1. Vocês conhecem os Parâmetros para Atuação de Assistentes Sociais na
Política de Saúde?
2. Já leram os Parâmetros para Atuação de Assistentes Sociais na Política
de Saúde?
3. Já participaram de alguma reunião para a discussão dos Parâmetros para
Atuação de Assistentes Sociais na Política de Saúde?
4. O que mais chama a atenção dos assistentes sociais que trabalham na
sua unidade nos Parâmetros para Atuação de Assistentes Sociais na Política de
Saúde?
5. Quais as principais demandas dos usuários ao assistente social que atua
na saúde em Pernambuco no contexto atual?
6. Quais as principais demandas institucionais ao assistente social que atua
na saúde em Pernambuco no contexto atual?
7. Dentre as atribuições e competências elencadas nos Parâmetros para
Atuação de Assistentes Sociais na Política de Saúde, quais as ações que vocês
e seus pares executam e como elas vêm sendo implementadas, levando-se em
conta os seguintes tópicos:
o Ações socioassistenciais
o Ações de articulação com a equipe de saúde
o Ações socioeducativas
o Ações de mobilização, participação e controle social
o Ações de investigação planejamento e gestão
o Ações de assessoria, qualificação e formação profissional
8. Os assistentes sociais executam ações que não são reconhecidas como
atribuições da sua profissão? Por que as realizam?

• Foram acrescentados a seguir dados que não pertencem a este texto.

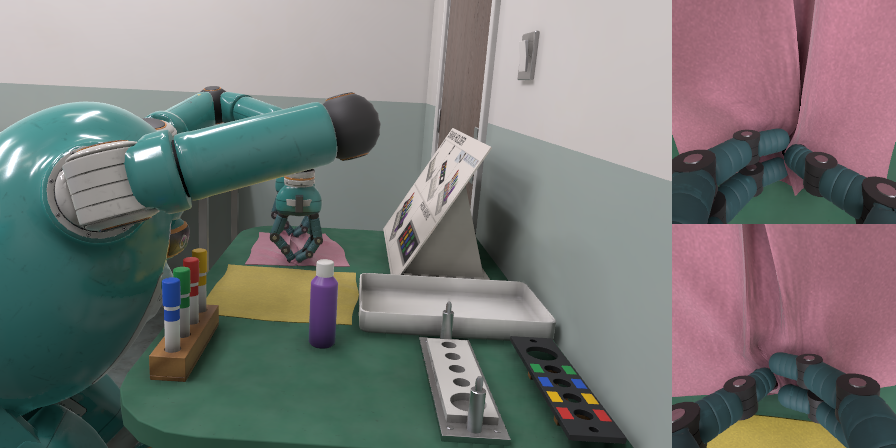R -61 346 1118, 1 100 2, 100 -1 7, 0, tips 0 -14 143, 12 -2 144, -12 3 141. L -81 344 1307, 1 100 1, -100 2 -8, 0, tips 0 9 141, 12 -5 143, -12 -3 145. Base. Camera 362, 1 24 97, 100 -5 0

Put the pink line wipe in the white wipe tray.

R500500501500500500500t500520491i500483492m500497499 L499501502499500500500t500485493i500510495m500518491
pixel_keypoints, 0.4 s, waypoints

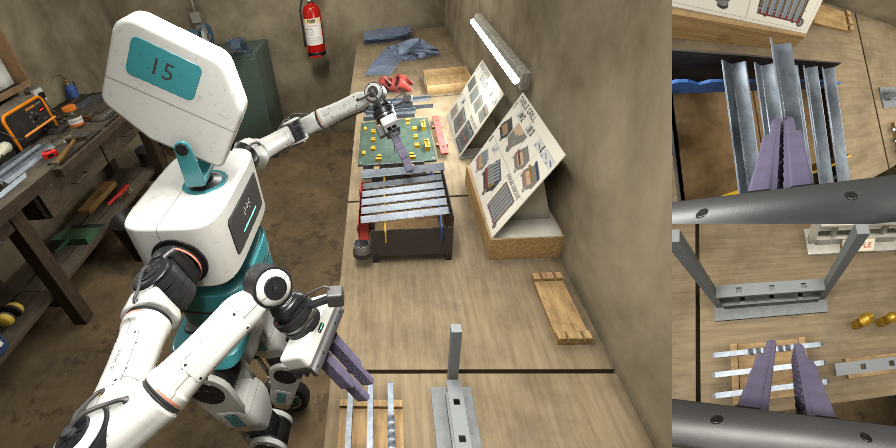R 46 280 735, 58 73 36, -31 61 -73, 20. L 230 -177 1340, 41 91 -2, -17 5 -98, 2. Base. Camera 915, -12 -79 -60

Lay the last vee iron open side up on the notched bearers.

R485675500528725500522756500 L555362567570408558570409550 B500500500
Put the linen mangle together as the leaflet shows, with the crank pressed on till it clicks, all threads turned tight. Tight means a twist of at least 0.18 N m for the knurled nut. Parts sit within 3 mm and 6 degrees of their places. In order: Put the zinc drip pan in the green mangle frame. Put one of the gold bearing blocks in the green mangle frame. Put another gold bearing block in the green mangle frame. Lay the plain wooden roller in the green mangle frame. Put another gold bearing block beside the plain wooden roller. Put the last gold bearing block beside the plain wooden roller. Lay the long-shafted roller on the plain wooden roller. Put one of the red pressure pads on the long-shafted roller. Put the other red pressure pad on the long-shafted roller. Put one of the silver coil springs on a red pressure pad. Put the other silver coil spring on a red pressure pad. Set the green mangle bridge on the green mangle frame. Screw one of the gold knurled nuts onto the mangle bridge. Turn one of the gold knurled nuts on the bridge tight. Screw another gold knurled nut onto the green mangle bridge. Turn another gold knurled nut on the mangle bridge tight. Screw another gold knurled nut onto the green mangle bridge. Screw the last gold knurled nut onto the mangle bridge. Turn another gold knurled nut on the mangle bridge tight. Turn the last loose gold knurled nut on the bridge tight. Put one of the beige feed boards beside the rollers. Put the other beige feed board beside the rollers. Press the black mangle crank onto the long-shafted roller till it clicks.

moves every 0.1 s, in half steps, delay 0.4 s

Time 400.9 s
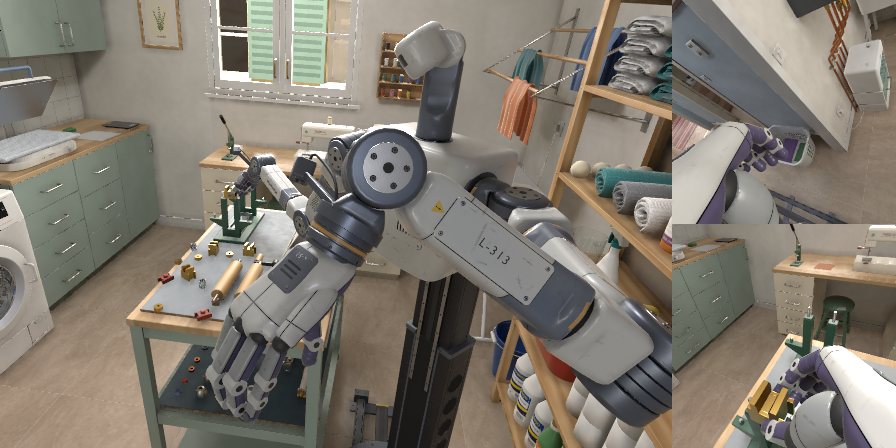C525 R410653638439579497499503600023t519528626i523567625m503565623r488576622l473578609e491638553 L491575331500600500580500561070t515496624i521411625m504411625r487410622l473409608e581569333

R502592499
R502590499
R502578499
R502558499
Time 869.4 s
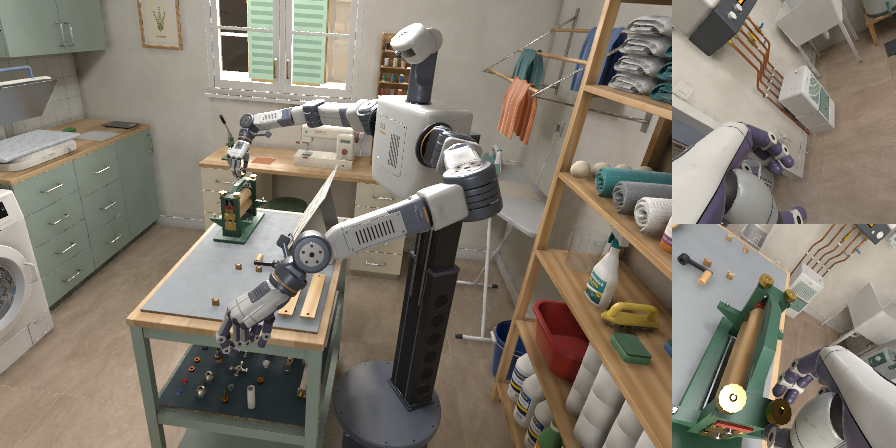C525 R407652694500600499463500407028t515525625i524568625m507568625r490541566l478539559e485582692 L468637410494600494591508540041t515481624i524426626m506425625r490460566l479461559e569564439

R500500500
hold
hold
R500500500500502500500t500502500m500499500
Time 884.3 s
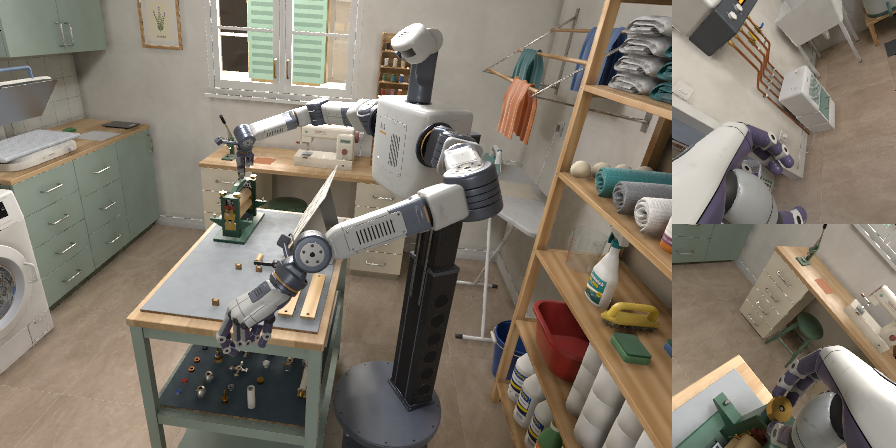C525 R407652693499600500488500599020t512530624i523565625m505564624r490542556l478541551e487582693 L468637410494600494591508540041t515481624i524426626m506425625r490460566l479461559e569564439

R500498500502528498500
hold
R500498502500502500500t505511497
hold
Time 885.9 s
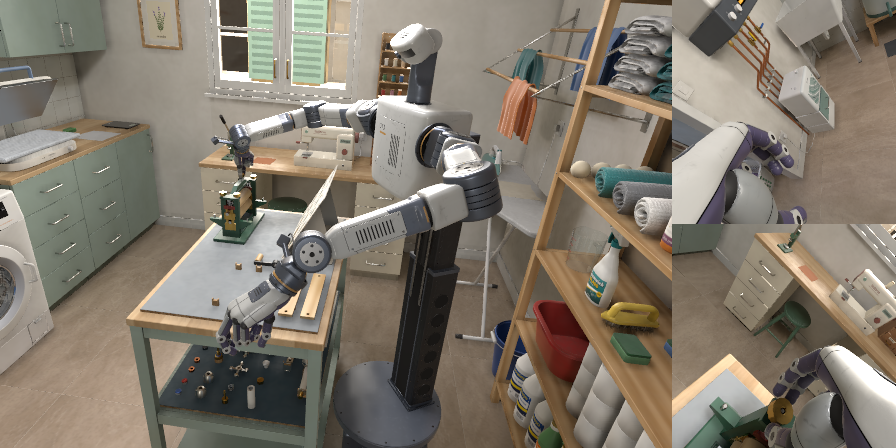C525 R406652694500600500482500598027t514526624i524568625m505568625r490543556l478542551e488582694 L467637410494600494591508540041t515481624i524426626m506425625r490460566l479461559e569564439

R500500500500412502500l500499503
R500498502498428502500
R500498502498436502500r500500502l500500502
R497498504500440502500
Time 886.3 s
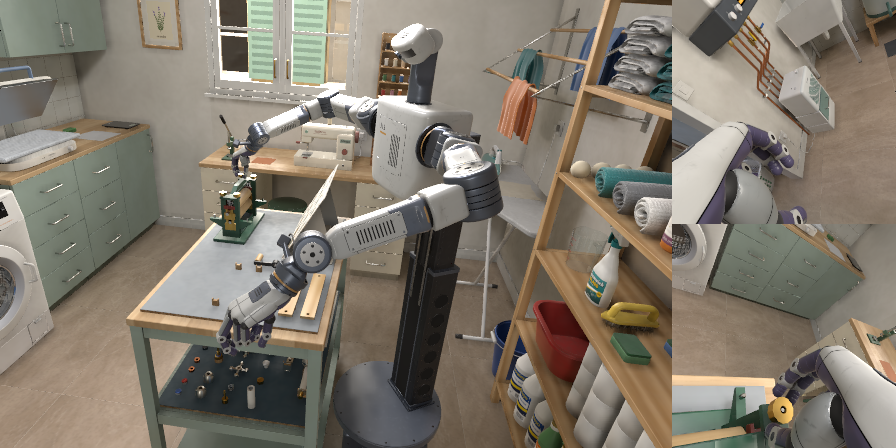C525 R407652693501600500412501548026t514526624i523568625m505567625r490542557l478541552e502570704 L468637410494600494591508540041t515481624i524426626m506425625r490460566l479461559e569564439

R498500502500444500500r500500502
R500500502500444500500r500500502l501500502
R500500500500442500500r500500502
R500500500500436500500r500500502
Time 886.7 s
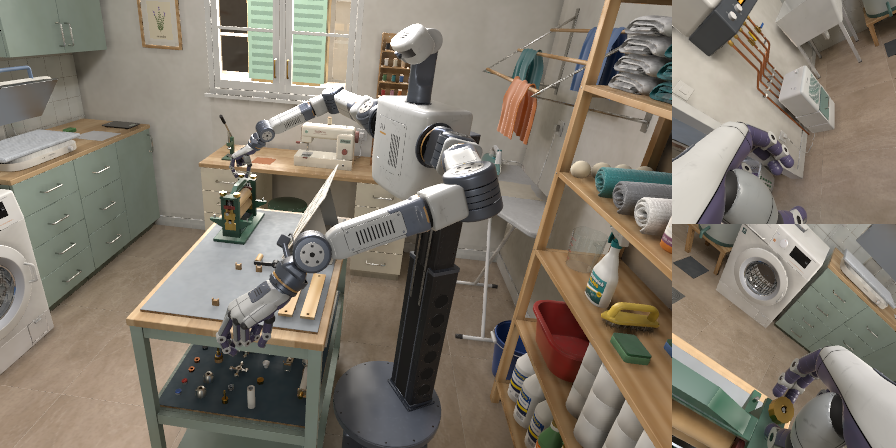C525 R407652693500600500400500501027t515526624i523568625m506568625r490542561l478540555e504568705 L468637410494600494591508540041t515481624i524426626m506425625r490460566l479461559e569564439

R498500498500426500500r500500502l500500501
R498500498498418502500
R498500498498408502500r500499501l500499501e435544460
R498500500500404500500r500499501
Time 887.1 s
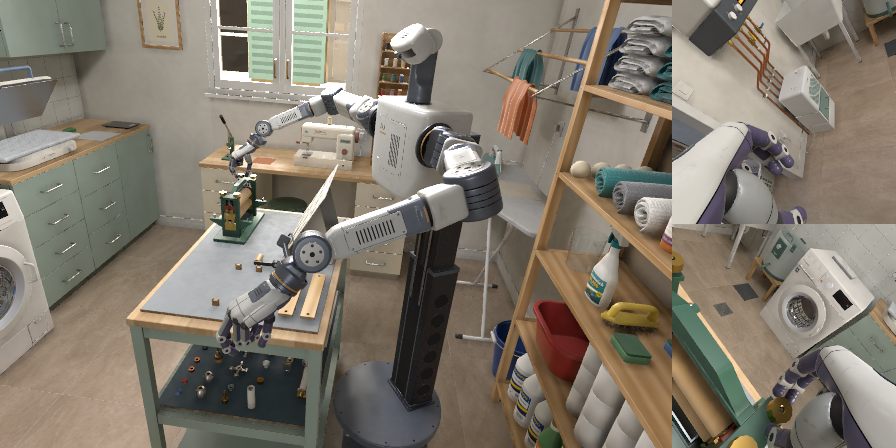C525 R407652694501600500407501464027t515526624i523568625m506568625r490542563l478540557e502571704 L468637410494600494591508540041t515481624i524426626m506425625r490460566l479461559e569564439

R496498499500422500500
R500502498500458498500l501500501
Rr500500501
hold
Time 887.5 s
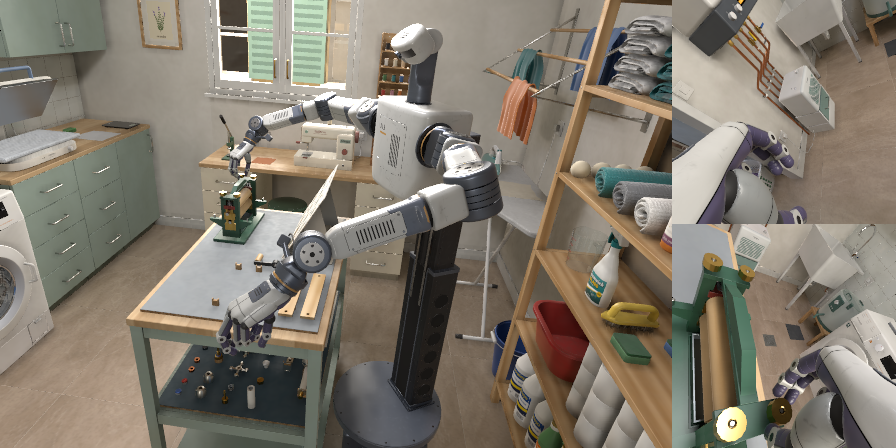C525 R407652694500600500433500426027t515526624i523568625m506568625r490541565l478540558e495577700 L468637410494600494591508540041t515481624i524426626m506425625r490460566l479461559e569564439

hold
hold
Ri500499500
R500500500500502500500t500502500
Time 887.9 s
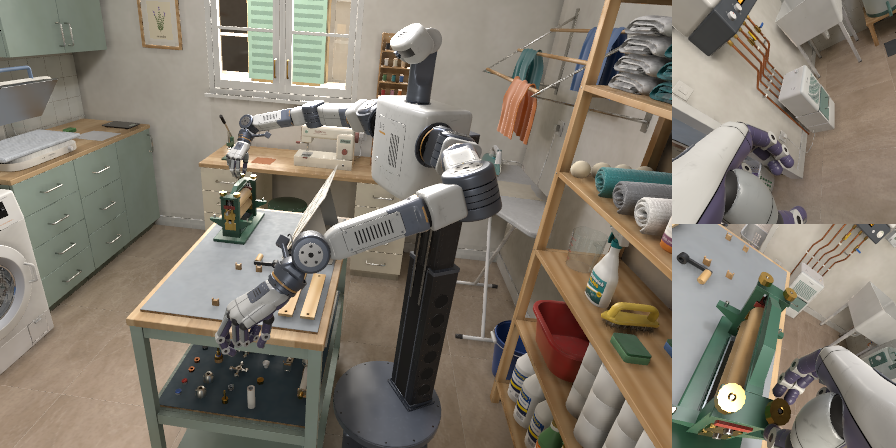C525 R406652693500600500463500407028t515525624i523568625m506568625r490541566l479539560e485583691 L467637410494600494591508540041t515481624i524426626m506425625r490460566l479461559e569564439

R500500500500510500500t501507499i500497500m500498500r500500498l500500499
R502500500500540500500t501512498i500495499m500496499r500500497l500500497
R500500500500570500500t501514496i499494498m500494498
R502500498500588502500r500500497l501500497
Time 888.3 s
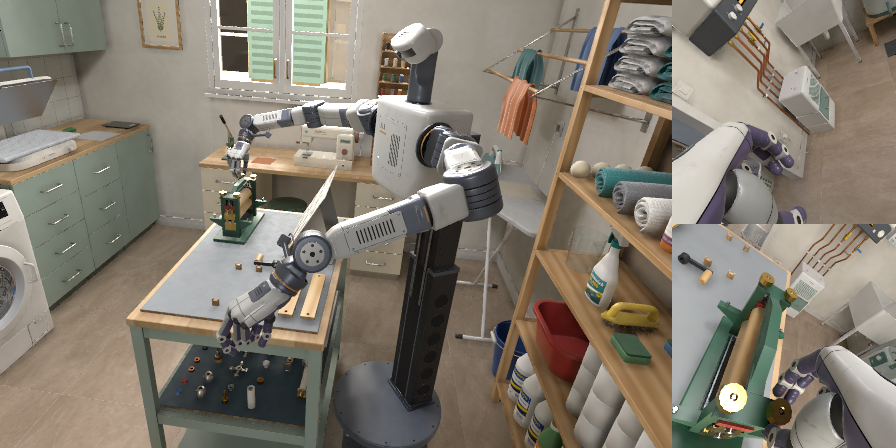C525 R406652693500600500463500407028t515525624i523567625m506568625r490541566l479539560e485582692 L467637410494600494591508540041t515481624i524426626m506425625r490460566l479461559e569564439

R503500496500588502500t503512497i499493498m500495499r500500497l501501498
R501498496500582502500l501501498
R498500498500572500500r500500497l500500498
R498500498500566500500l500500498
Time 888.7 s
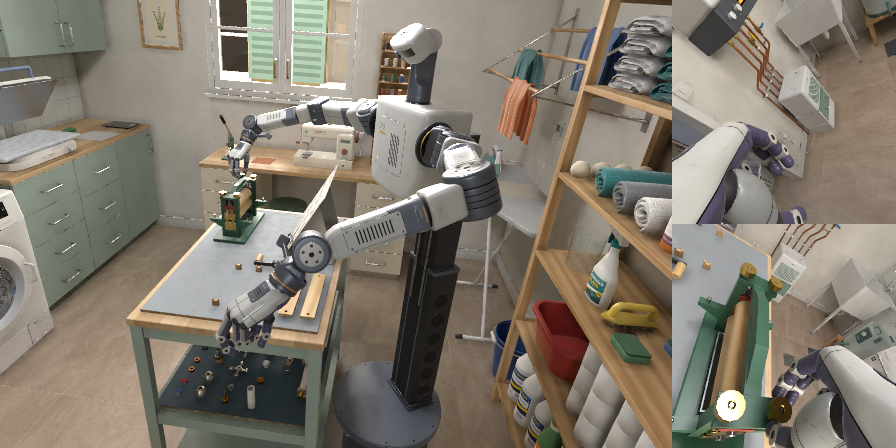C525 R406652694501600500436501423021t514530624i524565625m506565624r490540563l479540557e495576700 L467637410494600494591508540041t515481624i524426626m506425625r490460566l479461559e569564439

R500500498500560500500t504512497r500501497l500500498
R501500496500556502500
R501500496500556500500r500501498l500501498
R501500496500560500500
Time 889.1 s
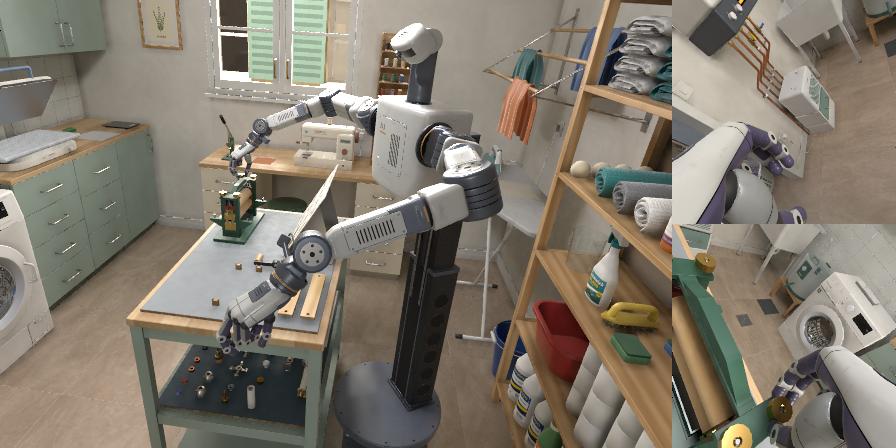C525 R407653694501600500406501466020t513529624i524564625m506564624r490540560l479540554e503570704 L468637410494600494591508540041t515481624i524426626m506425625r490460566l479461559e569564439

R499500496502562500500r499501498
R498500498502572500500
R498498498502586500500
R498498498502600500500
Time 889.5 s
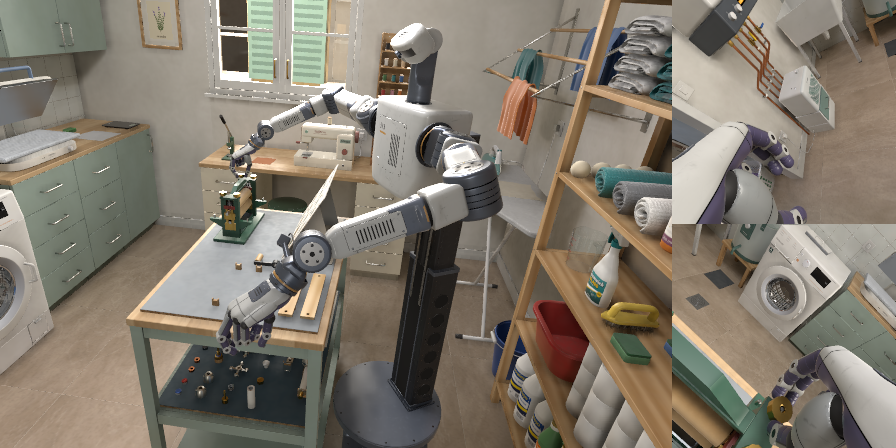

9. Quais os fatores (internos e externos à instituição) que contribuem para a
implementação dos Parâmetros para Atuação de Assistentes Sociais na Política
de Saúde?
10. Quais os fatores (internos e externos à instituição) que dificultam a
implementação dos Parâmetros para Atuação de Assistentes Sociais na Política
de Saúde?
11. A elaboração dos Parâmetros para Atuação de Assistentes Sociais na
Política de Saúde tem contribuído para o desempenho das atribuições dos
participantes nas prática profissional?
12. Já foi conversado com a direção da Instituição em que vocês trabalham
sobre os Parâmetros?
Se não, por quê?
Se sim, qual o impacto desta ação?
13. Os principais pontos nos Parâmetros são hegemônicos entre os
assistentes sociais da Instituição em que vocês atuam?